Venture Capital scandal: Court ‘rejects’ Duku’s move to pay GHC15m


    The move by Daniel Duku, a former Chief Executive of the Venture Capital Trust Fund (VCTF) who is standing trial for causing financial loss to the state, to pay GH¢15 million as restitution to the state is in limbo.An Accra High Court yesterday rejected an agreement reached between Duku and the Attorney-General on the terms of the restitution.

    The presiding judge, Justice Anthony Oppong, a Justice of the Court of Appeal, with additional responsibility as a High Court judge, was not happy with the agreement as it currently stood and, therefore, directed the two sides to go back and rewrite it in conformity with what he described as best practices.

    Amount not enough

    Duku and two other accused persons — Irene Anti-Mensah, who was his Executive Assistant at the VCTF, and Frank Aboagye Mensah, Anti-Mensah’s husband — had decided to pay restitution to the state.

    Per their actions, the three accused persons want to plead guilty to a total of about 42 charges levelled against them and make amends by paying the money they allegedly took from the state, in line with Section 35 of the Courts Act, 1993 (Act 459).

    Such a move, although will make them convicts, will help them escape custodial sentences.

    However, at yesterday’s hearing, Justice Oppong said the GH¢15 million being offered by Duku was not satisfactory, as he (judge) had personally calculated the amount on the charge sheet and realised that Duku caused financial loss of more than GH¢40 million to the state.

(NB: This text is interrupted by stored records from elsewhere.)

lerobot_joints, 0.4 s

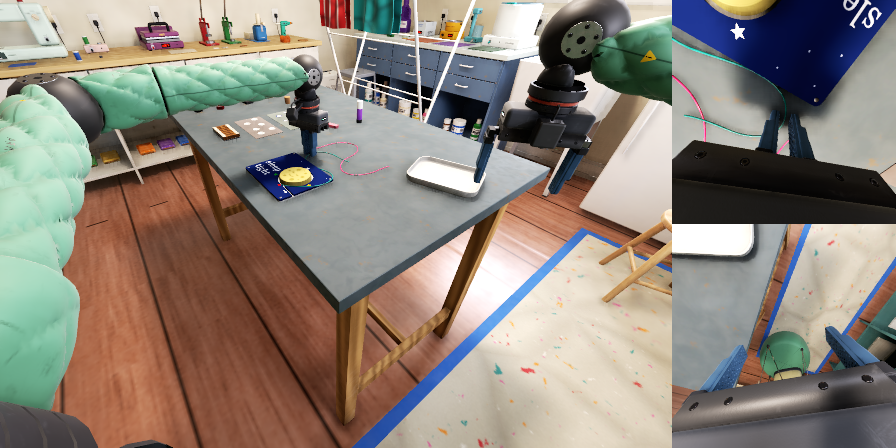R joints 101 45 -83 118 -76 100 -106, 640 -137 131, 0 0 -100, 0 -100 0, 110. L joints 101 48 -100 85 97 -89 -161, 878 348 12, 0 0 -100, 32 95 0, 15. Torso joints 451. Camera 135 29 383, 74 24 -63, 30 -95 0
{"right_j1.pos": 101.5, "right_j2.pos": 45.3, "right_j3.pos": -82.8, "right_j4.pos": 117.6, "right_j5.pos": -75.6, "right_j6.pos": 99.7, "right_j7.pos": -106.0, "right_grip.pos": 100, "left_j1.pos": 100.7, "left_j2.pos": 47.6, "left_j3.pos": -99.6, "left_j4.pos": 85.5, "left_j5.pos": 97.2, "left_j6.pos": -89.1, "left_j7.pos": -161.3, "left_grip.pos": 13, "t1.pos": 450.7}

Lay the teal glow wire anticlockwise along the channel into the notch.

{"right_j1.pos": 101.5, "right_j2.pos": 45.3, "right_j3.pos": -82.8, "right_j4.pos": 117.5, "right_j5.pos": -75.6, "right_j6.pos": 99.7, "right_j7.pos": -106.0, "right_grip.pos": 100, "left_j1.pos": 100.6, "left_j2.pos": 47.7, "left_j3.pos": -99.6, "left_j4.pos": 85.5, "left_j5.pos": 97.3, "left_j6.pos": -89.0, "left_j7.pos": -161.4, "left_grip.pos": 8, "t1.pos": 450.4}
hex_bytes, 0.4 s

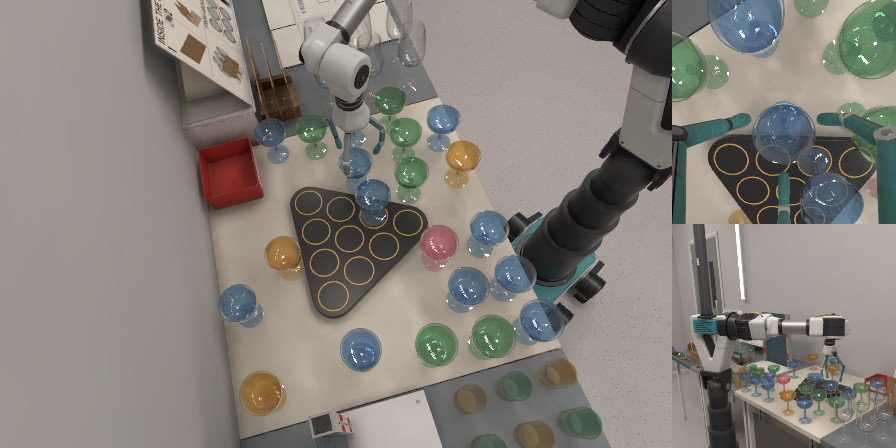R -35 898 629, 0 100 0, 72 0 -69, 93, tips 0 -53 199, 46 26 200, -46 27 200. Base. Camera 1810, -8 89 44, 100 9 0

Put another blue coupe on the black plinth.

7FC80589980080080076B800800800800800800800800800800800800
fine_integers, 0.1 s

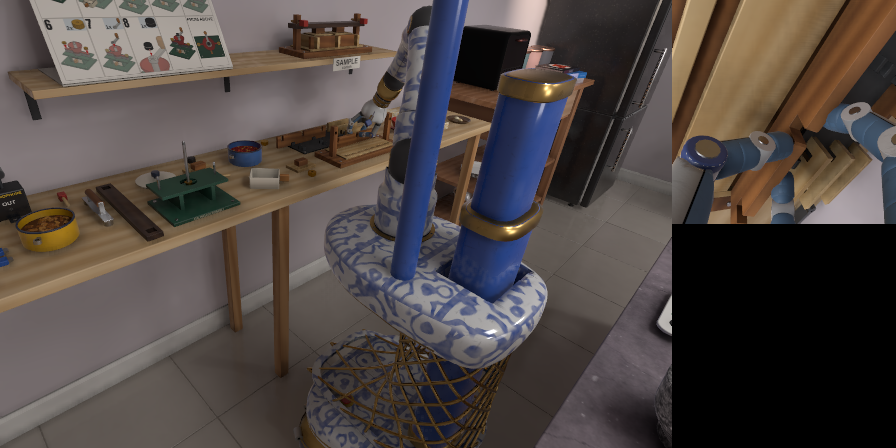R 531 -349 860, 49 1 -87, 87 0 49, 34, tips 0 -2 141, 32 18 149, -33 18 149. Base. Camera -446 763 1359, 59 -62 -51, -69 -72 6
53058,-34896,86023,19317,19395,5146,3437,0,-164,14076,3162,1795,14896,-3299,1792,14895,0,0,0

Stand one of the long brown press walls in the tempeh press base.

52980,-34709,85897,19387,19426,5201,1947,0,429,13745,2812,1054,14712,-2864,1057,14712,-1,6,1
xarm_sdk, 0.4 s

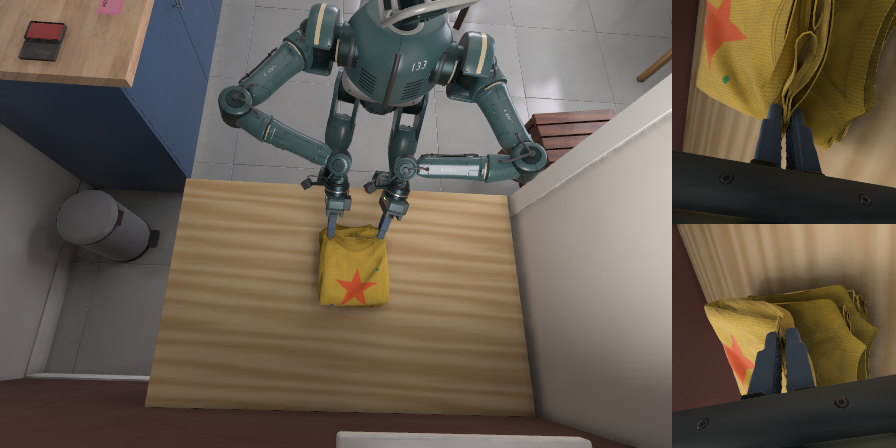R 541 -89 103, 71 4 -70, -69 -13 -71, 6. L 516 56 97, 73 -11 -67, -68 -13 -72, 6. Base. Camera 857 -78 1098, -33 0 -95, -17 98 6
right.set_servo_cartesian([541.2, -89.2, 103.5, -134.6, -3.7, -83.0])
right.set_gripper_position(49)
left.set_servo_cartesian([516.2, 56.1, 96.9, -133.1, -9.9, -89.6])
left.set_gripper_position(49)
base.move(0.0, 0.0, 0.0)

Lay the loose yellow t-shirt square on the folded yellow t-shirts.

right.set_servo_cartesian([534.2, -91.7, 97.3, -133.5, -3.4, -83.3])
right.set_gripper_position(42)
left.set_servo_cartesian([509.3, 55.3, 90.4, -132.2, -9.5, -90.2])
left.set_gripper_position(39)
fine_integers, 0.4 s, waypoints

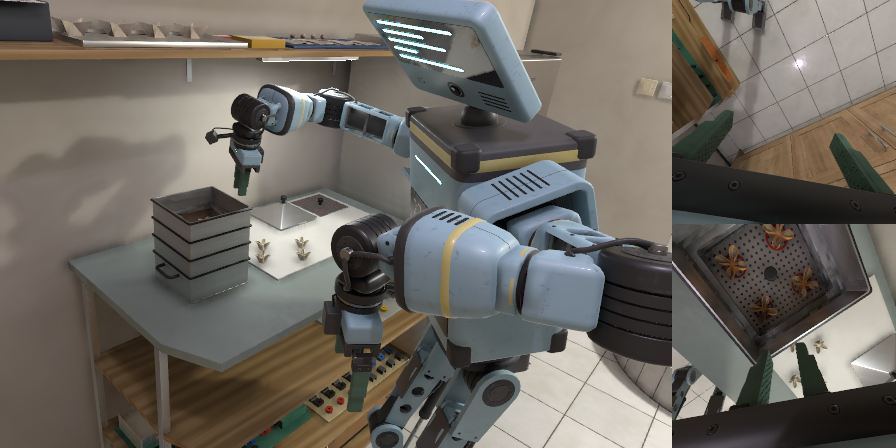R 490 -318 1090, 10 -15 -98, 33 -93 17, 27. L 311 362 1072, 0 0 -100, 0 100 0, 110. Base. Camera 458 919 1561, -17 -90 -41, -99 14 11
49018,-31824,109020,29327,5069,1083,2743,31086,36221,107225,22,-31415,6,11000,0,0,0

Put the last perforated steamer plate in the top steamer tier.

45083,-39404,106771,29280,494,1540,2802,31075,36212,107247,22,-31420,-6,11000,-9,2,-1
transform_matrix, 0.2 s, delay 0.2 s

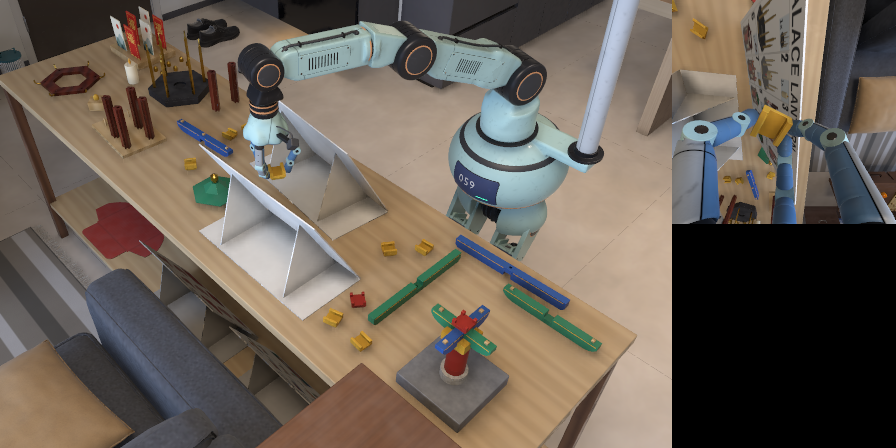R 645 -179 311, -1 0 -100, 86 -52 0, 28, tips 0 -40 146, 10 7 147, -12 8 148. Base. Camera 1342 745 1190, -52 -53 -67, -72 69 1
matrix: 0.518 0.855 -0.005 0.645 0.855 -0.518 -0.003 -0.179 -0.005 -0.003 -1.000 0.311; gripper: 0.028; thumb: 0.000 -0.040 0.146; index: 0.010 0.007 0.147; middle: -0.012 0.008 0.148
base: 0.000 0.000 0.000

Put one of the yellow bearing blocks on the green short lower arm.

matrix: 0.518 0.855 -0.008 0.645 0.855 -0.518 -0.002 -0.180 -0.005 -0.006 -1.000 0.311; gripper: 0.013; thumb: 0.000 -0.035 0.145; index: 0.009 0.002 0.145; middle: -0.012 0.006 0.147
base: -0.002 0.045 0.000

    “We are dealing with state resources. The restitution must reflect the GH¢40 million, so that the state does not lose the money,” he said.

    The Director of Public Prosecutions (DPP), Mrs Yvonne Atakora Obuobisa, explained to the judge that the GH¢40 million was the amount all the six accused persons had been accused of stealing from the state.

    She also said the amount stated on the charge sheet included the principal and the interest.

    According to the DPP, the principal amount Duku allegedly stole from the state was GH¢9 million, while the interest was GH¢13 million, making the total of GH¢22 million.

    “We have maintained the principal; it is the interest that was negotiated, and that is why the amount is GH¢15 million,” she said.

    Plea bargain or not?

    Justice Oppong also pointed out that on the face of the agreement, there was no indication that the accused persons fully understood what they had signed.

    He said the agreement was basically a plea bargain and, therefore, the accused persons must be made aware of the charges which would be dropped against them, whether the prosecution, as a compromise, would drop other charges, the fact that they would not have a right to appeal, among other issues.

    Justice Oppong said plea bargain was novel to Ghana and, therefore, the ideal thing was for the prosecution and the lawyers for the accused to follow best practices which pertained in other countries, such as Kenya, which had plea bargaining as part of their laws.

    The presiding judge was also not happy with a clause in the agreement that allowed certain properties that had been seized from Duku to be released in order for him to sell to offset the GH¢15 million he had offered to pay to the state.

    According to the judge, the agreement did not reveal the value of the properties, which was crucial for the court in exercising its discretion in upholding the agreement

    In response, Mrs Obuobisa explained to the court that what had been provided for under Section 35 of Act 459 was not a plea bargain.

    “Plea bargaining agreement is not known to Ghana because there is no legislation on that. Such legislation is under consideration. This agreement is under Section 35 of Act 459,” she said.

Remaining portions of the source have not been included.